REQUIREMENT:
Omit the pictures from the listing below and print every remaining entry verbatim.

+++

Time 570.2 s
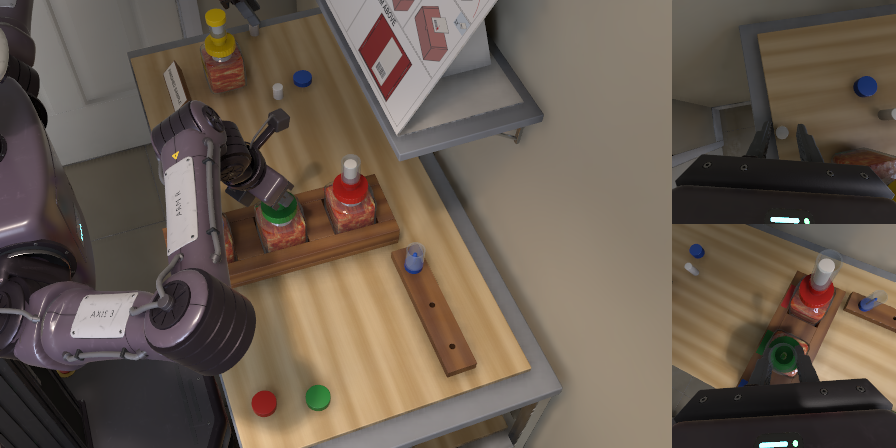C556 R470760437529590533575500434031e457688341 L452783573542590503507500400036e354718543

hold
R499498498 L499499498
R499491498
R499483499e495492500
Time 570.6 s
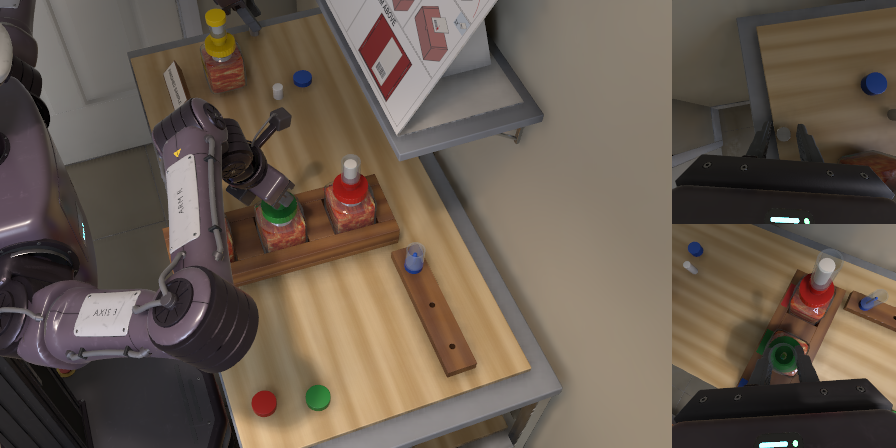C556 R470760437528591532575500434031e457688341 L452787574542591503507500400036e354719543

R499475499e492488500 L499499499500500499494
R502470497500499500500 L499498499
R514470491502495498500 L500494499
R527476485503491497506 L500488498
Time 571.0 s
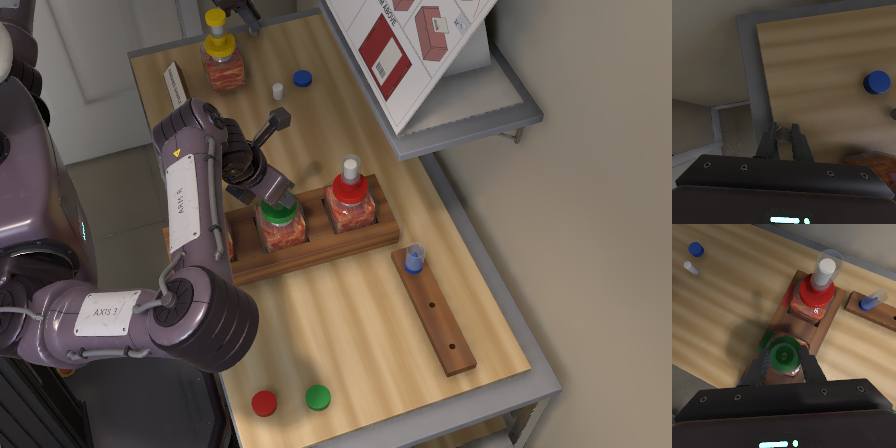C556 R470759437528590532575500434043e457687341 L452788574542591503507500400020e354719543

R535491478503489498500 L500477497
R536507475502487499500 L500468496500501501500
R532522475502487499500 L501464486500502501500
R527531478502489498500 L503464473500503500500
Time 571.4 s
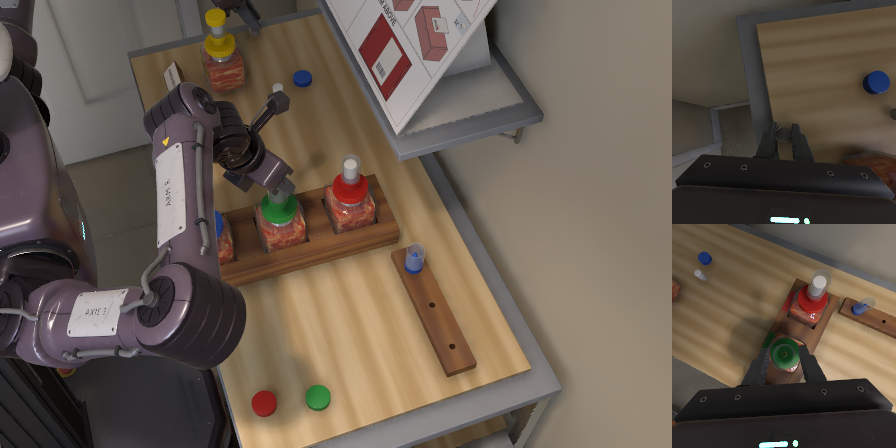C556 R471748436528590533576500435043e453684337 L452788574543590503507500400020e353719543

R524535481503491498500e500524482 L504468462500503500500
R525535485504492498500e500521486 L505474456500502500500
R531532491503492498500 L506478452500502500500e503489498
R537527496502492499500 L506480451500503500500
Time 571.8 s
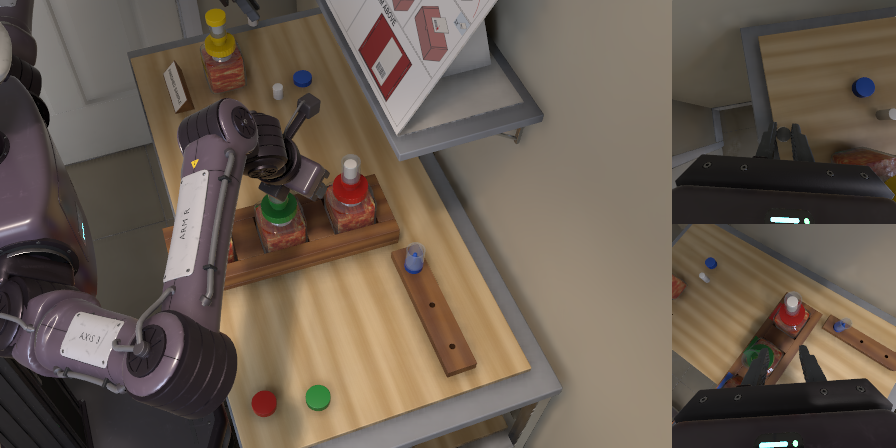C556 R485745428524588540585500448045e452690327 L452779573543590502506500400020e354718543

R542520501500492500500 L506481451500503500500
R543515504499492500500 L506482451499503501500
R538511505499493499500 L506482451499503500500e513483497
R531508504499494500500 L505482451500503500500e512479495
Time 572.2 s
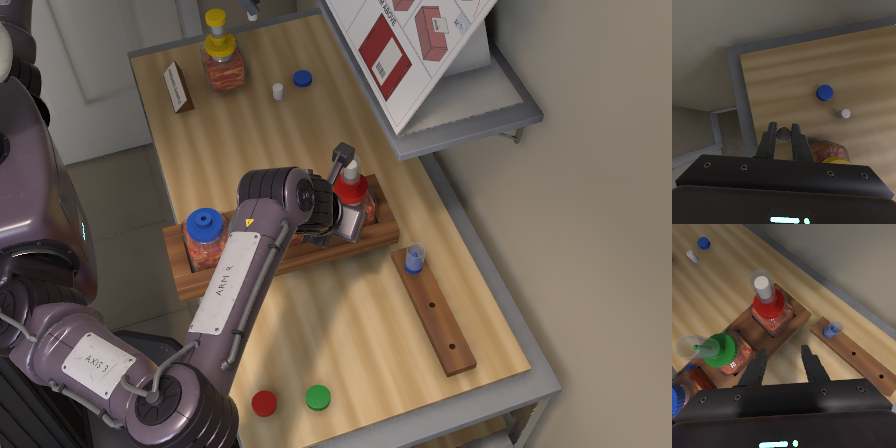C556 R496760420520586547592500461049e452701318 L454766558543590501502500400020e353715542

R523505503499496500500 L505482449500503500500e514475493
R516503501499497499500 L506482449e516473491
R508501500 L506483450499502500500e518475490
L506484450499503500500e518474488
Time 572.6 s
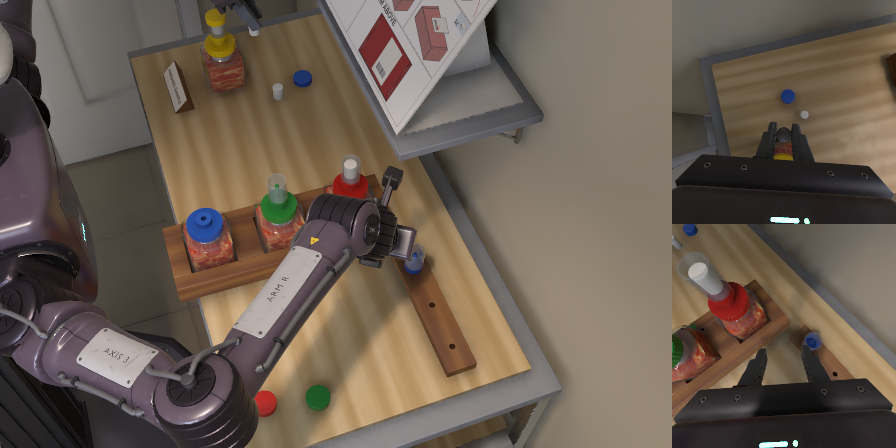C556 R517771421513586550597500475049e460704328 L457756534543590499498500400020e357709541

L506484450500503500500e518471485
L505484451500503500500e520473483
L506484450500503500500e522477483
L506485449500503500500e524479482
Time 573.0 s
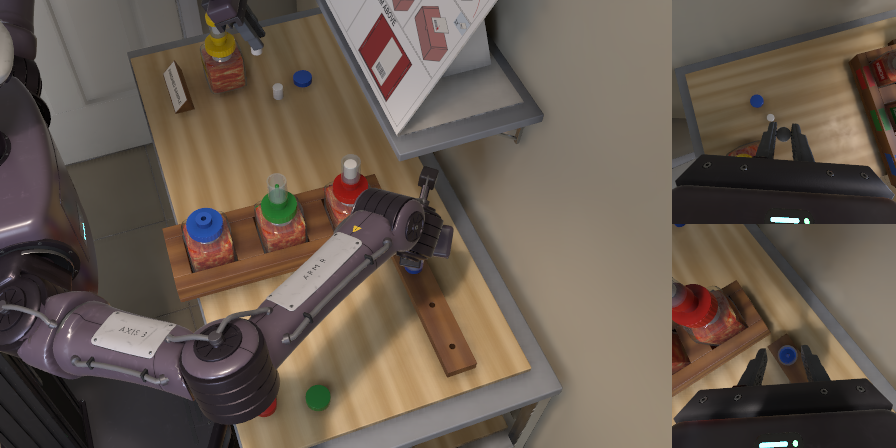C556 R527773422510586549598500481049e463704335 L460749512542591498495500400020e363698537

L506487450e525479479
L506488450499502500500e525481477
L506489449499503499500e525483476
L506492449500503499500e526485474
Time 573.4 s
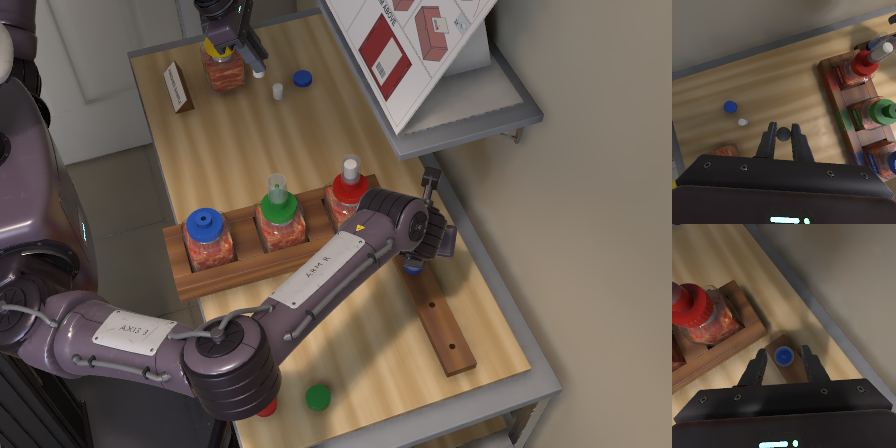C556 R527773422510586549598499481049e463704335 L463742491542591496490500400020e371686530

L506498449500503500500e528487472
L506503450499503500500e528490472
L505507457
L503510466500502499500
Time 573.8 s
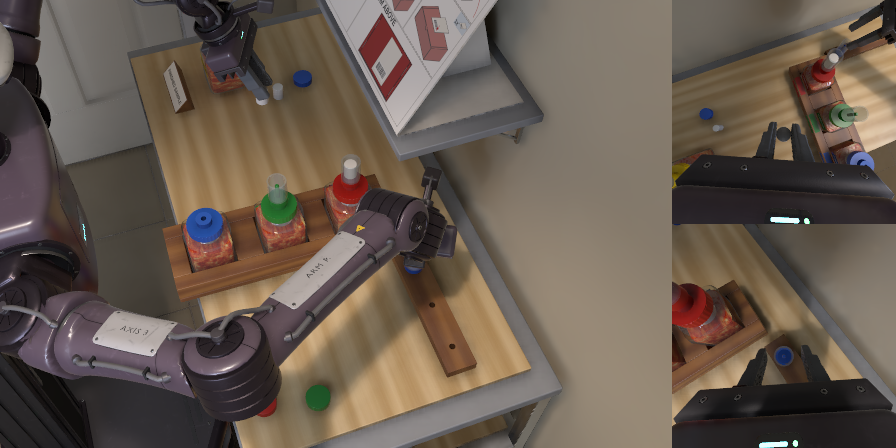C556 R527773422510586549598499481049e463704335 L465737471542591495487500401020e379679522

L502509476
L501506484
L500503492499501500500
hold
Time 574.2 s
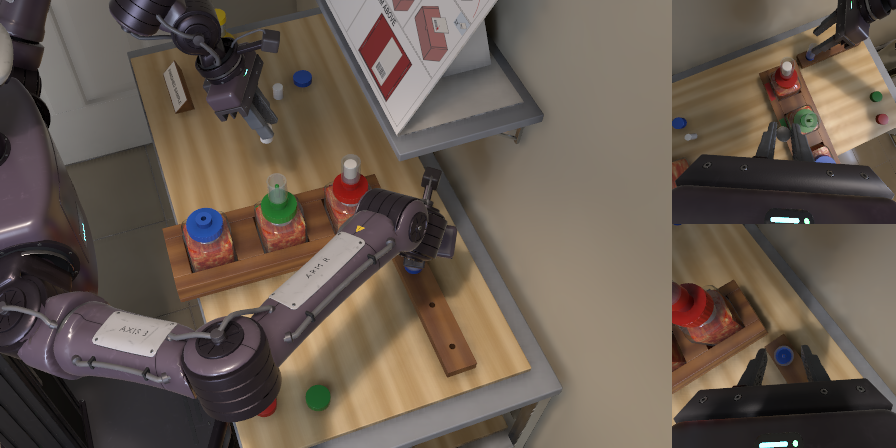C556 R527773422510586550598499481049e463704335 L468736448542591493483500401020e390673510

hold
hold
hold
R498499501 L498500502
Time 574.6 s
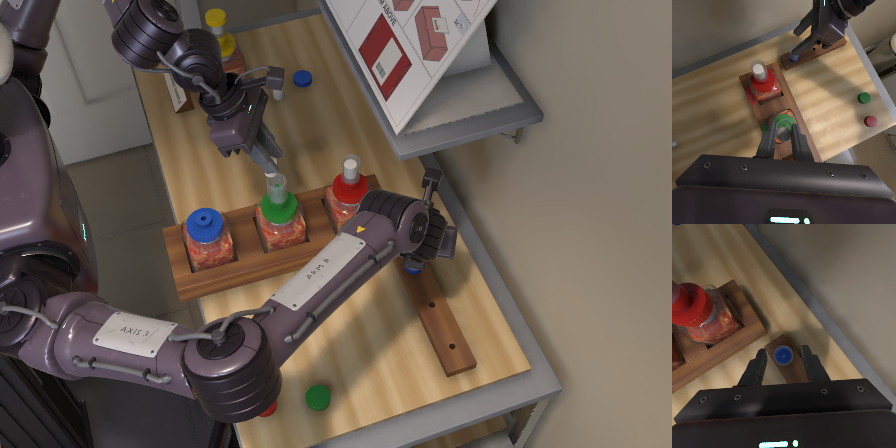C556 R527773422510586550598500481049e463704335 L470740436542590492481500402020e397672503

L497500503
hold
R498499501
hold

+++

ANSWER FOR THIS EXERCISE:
Time 570.2 s
C556 R470760437529590533575500434031e457688341 L452783573542590503507500400036e354718543

hold
R499498498 L499499498
R499491498
R499483499e495492500
Time 570.6 s
C556 R470760437528591532575500434031e457688341 L452787574542591503507500400036e354719543

R499475499e492488500 L499499499500500499494
R502470497500499500500 L499498499
R514470491502495498500 L500494499
R527476485503491497506 L500488498
Time 571.0 s
C556 R470759437528590532575500434043e457687341 L452788574542591503507500400020e354719543

R535491478503489498500 L500477497
R536507475502487499500 L500468496500501501500
R532522475502487499500 L501464486500502501500
R527531478502489498500 L503464473500503500500
Time 571.4 s
C556 R471748436528590533576500435043e453684337 L452788574543590503507500400020e353719543

R524535481503491498500e500524482 L504468462500503500500
R525535485504492498500e500521486 L505474456500502500500
R531532491503492498500 L506478452500502500500e503489498
R537527496502492499500 L506480451500503500500
Time 571.8 s
C556 R485745428524588540585500448045e452690327 L452779573543590502506500400020e354718543

R542520501500492500500 L506481451500503500500
R543515504499492500500 L506482451499503501500
R538511505499493499500 L506482451499503500500e513483497
R531508504499494500500 L505482451500503500500e512479495
Time 572.2 s
C556 R496760420520586547592500461049e452701318 L454766558543590501502500400020e353715542

R523505503499496500500 L505482449500503500500e514475493
R516503501499497499500 L506482449e516473491
R508501500 L506483450499502500500e518475490
L506484450499503500500e518474488
Time 572.6 s
C556 R517771421513586550597500475049e460704328 L457756534543590499498500400020e357709541

L506484450500503500500e518471485
L505484451500503500500e520473483
L506484450500503500500e522477483
L506485449500503500500e524479482
Time 573.0 s
C556 R527773422510586549598500481049e463704335 L460749512542591498495500400020e363698537

L506487450e525479479
L506488450499502500500e525481477
L506489449499503499500e525483476
L506492449500503499500e526485474
Time 573.4 s
C556 R527773422510586549598499481049e463704335 L463742491542591496490500400020e371686530

L506498449500503500500e528487472
L506503450499503500500e528490472
L505507457
L503510466500502499500
Time 573.8 s
C556 R527773422510586549598499481049e463704335 L465737471542591495487500401020e379679522

L502509476
L501506484
L500503492499501500500
hold
Time 574.2 s
C556 R527773422510586550598499481049e463704335 L468736448542591493483500401020e390673510

hold
hold
hold
R498499501 L498500502
Time 574.6 s
C556 R527773422510586550598500481049e463704335 L470740436542590492481500402020e397672503

L497500503
hold
R498499501
hold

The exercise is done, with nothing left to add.